Fortress Europe and British Citizenship Tests
The European Union is often referred to as ‘Fortress Europe’ because of the incredible borders that it is trying to establish to prevent influxes of immigrants. The Medlilla border fence, Ceuta border fence, Lampedusa permanent immigrant camp, not to mention mine fields along the Greek border with Turkey, inhospitable climates of the Sahara, and dangers accompanied with travelling through Chad, Libya, Niger, and Sudan are all aspects of Europe physical fortifications. They are buttressed with harsh illegal immigration laws and increasingly hardened immigration and naturalisation processes.
An element of that hardening can be seen in Britain, where the following proposals are being made:
- Raising visa fees for a special “transitional impact” fund
- More English language testing ahead of nationality
- Requirements to prove integration into communities
- Increasing how long it takes to become British
These modifications will lead to a clearer delimitation of rights, but strong obligations at each stage of the citizenship process to receive those ‘clearer’ rights Moreover, those with children or elderly relatives will be expected to pay higher application fees. (Source)
Closing the Lines of Constitutional Dialogue
What is missing from the British proposals is an openness to the needs of those who have been, or are presently being, exploited by British and EU forces. There is a moral obligation on the part of the West to assist those who are least well off – those worst off are, at the very least in part, in their present socio-economic situations because of the ravages the West has, and continues to, inflict on them. From bi-lateral trade negotiations between the EU towards African nations that effectively undercut a African nations from assuming collective bargaining positions to refusing to purchase foreign commodities unless foreign farmers significantly alter their modes of production, it is clear that the EU and Britain especially have a hand in the global pot. (And this doesn’t even touch on the legacy of colonisation, or a general Rawlsian (i.e. liberal) moral imperative for those best off to assist those who are worst off.)
However, because members of foreign nations cannot participate in dialogue with citizens of Britain on an equal footing when it comes to immigration they are forced to accept changes of UK immigration law without having been heard from. How can they be genuinely expected to integrate into communities when it is evident that the ethnic-political discourse is already working to prevent them from entering the dialogue? How is penalising those who are the worst off supposed to facilitate legal citizenship, where all are seen as equal participants in the legal process, where all have an equal right to voice their concerns? How are the UK’s constitutional conventions expected to prevent the issues of integration and legitimization if their core function of openness to difference is banished?

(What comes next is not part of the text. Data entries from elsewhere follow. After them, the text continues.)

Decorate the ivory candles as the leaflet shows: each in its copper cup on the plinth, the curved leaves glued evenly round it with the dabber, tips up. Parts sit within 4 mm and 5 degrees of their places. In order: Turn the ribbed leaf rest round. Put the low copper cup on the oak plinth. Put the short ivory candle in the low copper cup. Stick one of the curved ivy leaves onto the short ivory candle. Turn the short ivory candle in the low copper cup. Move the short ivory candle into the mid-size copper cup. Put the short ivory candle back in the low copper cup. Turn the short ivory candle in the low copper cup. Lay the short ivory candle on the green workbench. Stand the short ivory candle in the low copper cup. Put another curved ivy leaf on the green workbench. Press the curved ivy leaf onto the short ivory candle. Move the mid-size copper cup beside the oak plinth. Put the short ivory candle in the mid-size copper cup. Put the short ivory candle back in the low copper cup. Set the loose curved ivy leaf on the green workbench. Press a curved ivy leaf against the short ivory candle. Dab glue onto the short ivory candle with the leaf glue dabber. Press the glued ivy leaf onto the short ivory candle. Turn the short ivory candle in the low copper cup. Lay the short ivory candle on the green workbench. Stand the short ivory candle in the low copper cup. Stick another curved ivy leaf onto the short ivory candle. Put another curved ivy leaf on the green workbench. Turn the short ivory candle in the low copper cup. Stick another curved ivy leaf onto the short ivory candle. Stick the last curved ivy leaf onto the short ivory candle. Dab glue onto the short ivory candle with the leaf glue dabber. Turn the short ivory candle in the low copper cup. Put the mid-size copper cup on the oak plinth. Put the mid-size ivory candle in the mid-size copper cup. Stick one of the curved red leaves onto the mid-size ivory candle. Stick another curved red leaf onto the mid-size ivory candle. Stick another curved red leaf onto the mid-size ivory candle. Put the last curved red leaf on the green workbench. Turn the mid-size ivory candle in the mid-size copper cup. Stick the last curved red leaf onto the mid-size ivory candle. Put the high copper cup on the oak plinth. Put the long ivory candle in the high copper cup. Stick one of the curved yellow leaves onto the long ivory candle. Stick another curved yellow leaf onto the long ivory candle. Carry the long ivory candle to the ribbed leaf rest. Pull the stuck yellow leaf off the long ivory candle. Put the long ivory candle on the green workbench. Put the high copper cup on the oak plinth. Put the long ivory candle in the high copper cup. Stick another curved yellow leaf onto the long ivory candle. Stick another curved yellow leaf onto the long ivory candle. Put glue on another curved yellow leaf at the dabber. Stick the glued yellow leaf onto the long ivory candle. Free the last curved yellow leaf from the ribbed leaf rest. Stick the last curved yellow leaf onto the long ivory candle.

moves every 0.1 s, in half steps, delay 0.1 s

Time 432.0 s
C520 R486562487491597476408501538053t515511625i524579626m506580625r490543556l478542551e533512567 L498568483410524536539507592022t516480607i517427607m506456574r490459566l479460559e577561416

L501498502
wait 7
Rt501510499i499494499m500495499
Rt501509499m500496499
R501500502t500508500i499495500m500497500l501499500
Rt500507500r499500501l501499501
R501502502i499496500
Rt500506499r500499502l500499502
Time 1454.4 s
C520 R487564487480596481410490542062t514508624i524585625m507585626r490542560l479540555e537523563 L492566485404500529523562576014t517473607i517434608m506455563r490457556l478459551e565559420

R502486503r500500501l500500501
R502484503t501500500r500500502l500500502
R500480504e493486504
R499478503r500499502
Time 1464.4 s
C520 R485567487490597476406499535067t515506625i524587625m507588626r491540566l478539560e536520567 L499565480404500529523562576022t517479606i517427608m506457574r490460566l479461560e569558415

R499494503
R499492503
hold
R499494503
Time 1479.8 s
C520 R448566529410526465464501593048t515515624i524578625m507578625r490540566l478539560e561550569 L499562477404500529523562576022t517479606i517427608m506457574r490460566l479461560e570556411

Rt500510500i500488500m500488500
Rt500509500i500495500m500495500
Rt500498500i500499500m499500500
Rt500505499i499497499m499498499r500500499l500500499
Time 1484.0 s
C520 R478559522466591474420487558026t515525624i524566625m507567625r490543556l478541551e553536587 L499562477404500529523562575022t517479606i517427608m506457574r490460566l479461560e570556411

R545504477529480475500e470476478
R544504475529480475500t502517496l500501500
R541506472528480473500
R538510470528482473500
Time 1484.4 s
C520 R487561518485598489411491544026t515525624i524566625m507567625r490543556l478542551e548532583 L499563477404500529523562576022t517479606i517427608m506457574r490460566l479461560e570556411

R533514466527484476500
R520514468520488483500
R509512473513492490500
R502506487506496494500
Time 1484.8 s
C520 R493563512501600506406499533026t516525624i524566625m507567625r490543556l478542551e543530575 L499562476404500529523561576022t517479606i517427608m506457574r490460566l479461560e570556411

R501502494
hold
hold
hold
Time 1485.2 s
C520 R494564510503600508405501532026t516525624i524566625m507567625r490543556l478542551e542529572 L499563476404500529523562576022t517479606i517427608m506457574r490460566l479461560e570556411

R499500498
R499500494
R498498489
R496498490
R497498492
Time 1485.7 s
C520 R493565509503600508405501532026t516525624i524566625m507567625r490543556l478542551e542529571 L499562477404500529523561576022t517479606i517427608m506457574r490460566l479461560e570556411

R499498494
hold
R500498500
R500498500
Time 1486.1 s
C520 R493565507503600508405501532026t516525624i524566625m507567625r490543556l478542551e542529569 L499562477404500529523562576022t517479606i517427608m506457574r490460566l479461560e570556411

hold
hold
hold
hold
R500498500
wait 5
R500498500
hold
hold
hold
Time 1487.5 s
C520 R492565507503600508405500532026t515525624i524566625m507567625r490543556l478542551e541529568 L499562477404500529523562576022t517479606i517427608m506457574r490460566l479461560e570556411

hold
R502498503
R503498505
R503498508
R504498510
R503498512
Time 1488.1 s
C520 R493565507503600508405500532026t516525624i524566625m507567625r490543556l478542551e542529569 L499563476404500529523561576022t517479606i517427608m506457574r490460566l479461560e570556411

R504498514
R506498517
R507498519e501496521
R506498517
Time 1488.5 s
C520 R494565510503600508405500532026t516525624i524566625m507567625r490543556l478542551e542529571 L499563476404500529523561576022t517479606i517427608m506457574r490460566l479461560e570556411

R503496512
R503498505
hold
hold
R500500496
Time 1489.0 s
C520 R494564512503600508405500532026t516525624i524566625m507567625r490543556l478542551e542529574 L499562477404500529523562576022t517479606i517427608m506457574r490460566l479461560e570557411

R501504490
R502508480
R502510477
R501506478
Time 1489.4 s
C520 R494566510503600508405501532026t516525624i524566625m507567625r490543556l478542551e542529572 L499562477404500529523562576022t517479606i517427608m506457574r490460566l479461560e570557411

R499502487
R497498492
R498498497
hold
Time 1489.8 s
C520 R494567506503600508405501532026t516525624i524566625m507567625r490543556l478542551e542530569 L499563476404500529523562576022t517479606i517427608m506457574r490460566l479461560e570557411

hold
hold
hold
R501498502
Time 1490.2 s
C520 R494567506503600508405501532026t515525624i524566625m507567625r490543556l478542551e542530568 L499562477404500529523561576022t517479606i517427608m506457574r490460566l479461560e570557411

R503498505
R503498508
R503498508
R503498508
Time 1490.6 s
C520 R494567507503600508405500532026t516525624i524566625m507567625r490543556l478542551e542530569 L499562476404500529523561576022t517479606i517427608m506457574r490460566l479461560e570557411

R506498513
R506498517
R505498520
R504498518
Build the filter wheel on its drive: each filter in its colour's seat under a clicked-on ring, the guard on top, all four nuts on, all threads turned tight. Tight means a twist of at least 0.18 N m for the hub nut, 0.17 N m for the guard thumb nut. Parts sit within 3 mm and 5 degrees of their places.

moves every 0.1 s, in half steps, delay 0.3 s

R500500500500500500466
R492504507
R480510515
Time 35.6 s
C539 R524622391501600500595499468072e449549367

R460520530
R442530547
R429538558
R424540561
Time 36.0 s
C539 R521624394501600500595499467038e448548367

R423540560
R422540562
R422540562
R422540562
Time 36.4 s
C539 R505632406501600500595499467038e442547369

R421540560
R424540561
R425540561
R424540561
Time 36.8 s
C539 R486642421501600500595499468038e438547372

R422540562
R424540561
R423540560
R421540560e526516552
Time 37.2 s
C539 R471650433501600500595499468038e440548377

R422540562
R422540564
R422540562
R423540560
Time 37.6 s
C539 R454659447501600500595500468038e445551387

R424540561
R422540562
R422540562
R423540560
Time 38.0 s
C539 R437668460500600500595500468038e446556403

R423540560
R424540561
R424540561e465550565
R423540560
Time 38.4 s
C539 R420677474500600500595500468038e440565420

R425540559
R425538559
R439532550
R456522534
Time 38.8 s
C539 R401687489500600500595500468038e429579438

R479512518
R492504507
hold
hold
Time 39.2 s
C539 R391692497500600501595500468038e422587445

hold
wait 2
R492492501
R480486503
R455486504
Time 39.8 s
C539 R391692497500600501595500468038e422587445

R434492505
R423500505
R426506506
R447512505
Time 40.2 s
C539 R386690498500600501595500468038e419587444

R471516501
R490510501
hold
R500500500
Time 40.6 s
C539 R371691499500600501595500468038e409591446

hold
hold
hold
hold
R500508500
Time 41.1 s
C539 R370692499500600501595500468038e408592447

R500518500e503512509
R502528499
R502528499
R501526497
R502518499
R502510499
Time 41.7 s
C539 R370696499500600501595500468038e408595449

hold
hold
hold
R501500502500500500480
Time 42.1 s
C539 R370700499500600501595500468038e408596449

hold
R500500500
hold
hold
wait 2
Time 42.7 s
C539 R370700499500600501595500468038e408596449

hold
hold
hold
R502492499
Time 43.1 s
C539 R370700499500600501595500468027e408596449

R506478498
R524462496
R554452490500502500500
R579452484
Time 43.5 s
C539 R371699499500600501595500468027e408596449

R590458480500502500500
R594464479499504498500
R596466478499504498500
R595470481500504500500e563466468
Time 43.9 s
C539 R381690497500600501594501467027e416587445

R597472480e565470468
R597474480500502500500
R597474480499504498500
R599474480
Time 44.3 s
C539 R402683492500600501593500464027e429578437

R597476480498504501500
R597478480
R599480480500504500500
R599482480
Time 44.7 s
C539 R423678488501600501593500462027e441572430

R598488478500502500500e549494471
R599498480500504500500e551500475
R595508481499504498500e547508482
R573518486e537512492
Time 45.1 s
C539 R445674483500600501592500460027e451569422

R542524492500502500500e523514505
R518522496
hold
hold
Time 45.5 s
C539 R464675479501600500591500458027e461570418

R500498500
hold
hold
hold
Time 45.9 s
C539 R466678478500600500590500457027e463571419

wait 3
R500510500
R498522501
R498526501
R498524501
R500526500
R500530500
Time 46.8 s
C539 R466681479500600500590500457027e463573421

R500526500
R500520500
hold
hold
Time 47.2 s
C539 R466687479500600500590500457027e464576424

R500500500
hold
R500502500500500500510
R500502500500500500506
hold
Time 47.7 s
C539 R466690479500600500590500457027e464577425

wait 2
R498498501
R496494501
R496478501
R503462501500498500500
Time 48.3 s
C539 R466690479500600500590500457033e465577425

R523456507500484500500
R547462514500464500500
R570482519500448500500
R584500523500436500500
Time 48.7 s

We live in a world that is becoming more interconnected and the attempts of to fortify and militarize Europe in order to compete in the global economy while simultaneously to accept the responsibilities that accompany the centralisation of global capital within EU borders, threaten to doom the EU. It may not mean an economic failure – it is plausible that EU actions will create a strong enough wall that it will be near impossible for most immigrants to enter the EU while enabling the EU to successfully accumulate global capital. It may ‘thrive’ culturally insofar as it can constantly experience the births of nouveau cultures. What it will find itself without, however, is the moral credibility to enforce the charter of human rights that that has (arguably) guided some of the most substantial and progressive advances in EU law. Substantively enacting that charter requires more than lip service concerning the rights of EU citizens and the injustices that occur past fortress walls – it requires a comprehensive re-evaluation of immigration law and the divorcement of citizenship from strict geographical boundaries.